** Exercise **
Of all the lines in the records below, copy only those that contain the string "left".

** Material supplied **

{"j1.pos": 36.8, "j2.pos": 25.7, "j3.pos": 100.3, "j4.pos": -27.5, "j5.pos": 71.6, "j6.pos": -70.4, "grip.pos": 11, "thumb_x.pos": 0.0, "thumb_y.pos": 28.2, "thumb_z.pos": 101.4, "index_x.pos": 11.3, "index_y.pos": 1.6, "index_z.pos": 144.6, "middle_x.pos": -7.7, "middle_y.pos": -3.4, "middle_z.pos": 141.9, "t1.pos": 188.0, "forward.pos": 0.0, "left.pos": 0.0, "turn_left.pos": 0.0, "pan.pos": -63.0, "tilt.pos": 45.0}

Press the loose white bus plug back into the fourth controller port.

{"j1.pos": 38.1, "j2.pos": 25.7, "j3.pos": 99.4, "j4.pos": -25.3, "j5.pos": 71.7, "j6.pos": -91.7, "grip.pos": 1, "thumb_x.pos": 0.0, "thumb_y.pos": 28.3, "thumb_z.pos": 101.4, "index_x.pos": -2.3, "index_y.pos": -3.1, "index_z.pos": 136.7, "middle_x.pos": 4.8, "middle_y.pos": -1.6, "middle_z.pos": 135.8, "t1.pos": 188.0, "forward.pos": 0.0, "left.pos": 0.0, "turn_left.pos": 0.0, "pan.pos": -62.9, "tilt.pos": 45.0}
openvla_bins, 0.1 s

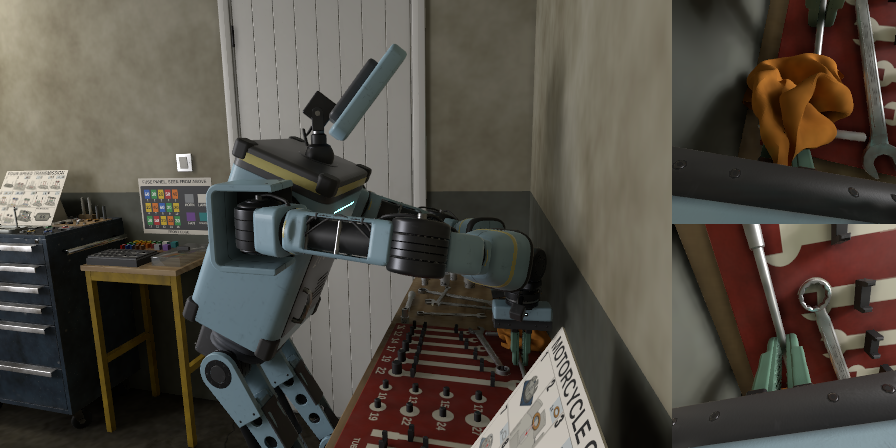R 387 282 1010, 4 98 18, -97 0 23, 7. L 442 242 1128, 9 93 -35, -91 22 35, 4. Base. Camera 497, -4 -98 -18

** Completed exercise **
{"j1.pos": 36.8, "j2.pos": 25.7, "j3.pos": 100.3, "j4.pos": -27.5, "j5.pos": 71.6, "j6.pos": -70.4, "grip.pos": 11, "thumb_x.pos": 0.0, "thumb_y.pos": 28.2, "thumb_z.pos": 101.4, "index_x.pos": 11.3, "index_y.pos": 1.6, "index_z.pos": 144.6, "middle_x.pos": -7.7, "middle_y.pos": -3.4, "middle_z.pos": 141.9, "t1.pos": 188.0, "forward.pos": 0.0, "left.pos": 0.0, "turn_left.pos": 0.0, "pan.pos": -63.0, "tilt.pos": 45.0}
{"j1.pos": 38.1, "j2.pos": 25.7, "j3.pos": 99.4, "j4.pos": -25.3, "j5.pos": 71.7, "j6.pos": -91.7, "grip.pos": 1, "thumb_x.pos": 0.0, "thumb_y.pos": 28.3, "thumb_z.pos": 101.4, "index_x.pos": -2.3, "index_y.pos": -3.1, "index_z.pos": 136.7, "middle_x.pos": 4.8, "middle_y.pos": -1.6, "middle_z.pos": 135.8, "t1.pos": 188.0, "forward.pos": 0.0, "left.pos": 0.0, "turn_left.pos": 0.0, "pan.pos": -62.9, "tilt.pos": 45.0}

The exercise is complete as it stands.